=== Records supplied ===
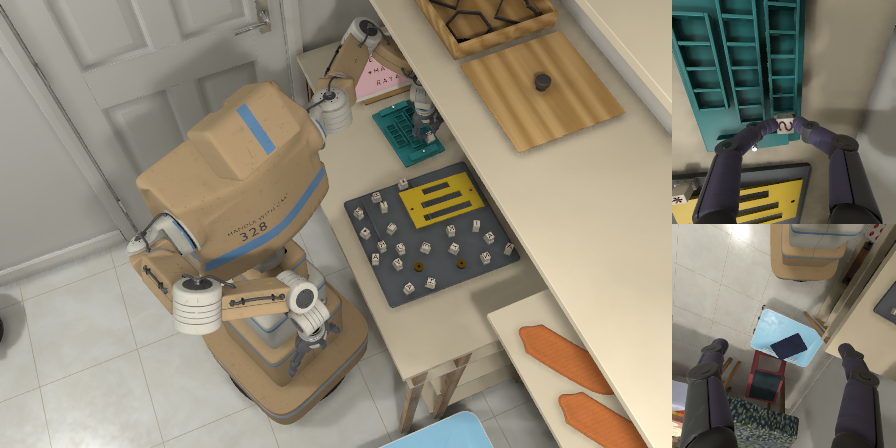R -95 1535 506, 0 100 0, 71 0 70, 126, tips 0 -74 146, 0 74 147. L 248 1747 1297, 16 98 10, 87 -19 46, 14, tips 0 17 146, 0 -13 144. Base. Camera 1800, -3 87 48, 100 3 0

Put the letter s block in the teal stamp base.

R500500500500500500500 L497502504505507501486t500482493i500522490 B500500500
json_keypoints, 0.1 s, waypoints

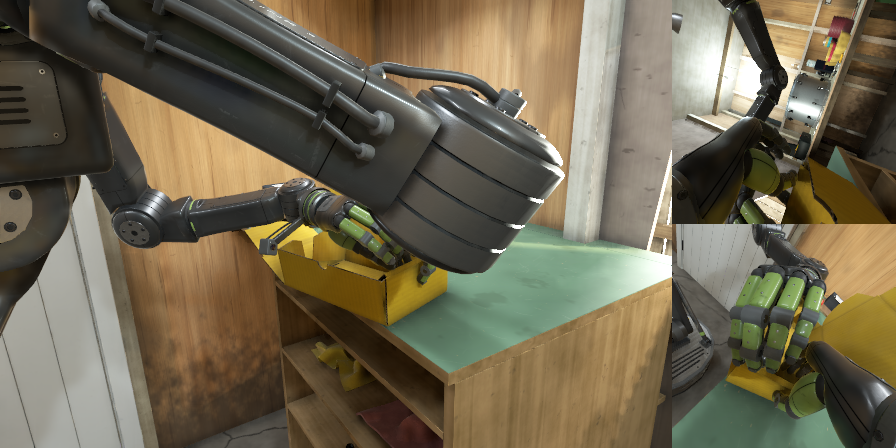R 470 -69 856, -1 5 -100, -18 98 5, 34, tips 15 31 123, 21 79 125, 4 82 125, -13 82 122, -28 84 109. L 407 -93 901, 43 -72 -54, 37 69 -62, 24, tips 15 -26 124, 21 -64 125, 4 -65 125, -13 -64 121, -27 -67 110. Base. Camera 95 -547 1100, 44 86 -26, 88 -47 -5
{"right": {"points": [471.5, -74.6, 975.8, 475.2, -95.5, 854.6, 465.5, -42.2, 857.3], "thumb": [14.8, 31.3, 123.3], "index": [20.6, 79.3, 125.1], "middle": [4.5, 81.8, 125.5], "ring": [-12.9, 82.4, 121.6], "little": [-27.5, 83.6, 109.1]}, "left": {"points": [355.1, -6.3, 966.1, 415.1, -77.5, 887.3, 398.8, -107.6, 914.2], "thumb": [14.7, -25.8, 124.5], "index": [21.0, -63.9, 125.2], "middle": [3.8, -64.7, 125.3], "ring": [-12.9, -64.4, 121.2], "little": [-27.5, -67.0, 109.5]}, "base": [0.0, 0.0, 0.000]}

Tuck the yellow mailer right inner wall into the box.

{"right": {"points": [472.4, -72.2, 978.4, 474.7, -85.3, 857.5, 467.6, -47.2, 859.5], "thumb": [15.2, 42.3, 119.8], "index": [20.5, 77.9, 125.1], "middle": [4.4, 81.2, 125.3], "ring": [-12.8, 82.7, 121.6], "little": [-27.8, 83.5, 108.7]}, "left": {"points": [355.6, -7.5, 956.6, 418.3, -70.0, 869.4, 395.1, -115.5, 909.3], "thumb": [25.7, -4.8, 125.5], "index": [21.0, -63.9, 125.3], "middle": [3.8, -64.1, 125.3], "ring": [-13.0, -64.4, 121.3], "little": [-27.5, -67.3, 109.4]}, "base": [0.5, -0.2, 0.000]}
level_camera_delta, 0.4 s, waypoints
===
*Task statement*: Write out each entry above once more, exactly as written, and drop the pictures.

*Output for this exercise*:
R -95 1535 506, 0 100 0, 71 0 70, 126, tips 0 -74 146, 0 74 147. L 248 1747 1297, 16 98 10, 87 -19 46, 14, tips 0 17 146, 0 -13 144. Base. Camera 1800, -3 87 48, 100 3 0

Put the letter s block in the teal stamp base.

R500500500500500500500 L497502504505507501486t500482493i500522490 B500500500
json_keypoints, 0.1 s, waypoints

R 470 -69 856, -1 5 -100, -18 98 5, 34, tips 15 31 123, 21 79 125, 4 82 125, -13 82 122, -28 84 109. L 407 -93 901, 43 -72 -54, 37 69 -62, 24, tips 15 -26 124, 21 -64 125, 4 -65 125, -13 -64 121, -27 -67 110. Base. Camera 95 -547 1100, 44 86 -26, 88 -47 -5
{"right": {"points": [471.5, -74.6, 975.8, 475.2, -95.5, 854.6, 465.5, -42.2, 857.3], "thumb": [14.8, 31.3, 123.3], "index": [20.6, 79.3, 125.1], "middle": [4.5, 81.8, 125.5], "ring": [-12.9, 82.4, 121.6], "little": [-27.5, 83.6, 109.1]}, "left": {"points": [355.1, -6.3, 966.1, 415.1, -77.5, 887.3, 398.8, -107.6, 914.2], "thumb": [14.7, -25.8, 124.5], "index": [21.0, -63.9, 125.2], "middle": [3.8, -64.7, 125.3], "ring": [-12.9, -64.4, 121.2], "little": [-27.5, -67.0, 109.5]}, "base": [0.0, 0.0, 0.000]}

Tuck the yellow mailer right inner wall into the box.

{"right": {"points": [472.4, -72.2, 978.4, 474.7, -85.3, 857.5, 467.6, -47.2, 859.5], "thumb": [15.2, 42.3, 119.8], "index": [20.5, 77.9, 125.1], "middle": [4.4, 81.2, 125.3], "ring": [-12.8, 82.7, 121.6], "little": [-27.8, 83.5, 108.7]}, "left": {"points": [355.6, -7.5, 956.6, 418.3, -70.0, 869.4, 395.1, -115.5, 909.3], "thumb": [25.7, -4.8, 125.5], "index": [21.0, -63.9, 125.3], "middle": [3.8, -64.1, 125.3], "ring": [-13.0, -64.4, 121.3], "little": [-27.5, -67.3, 109.4]}, "base": [0.5, -0.2, 0.000]}
level_camera_delta, 0.4 s, waypoints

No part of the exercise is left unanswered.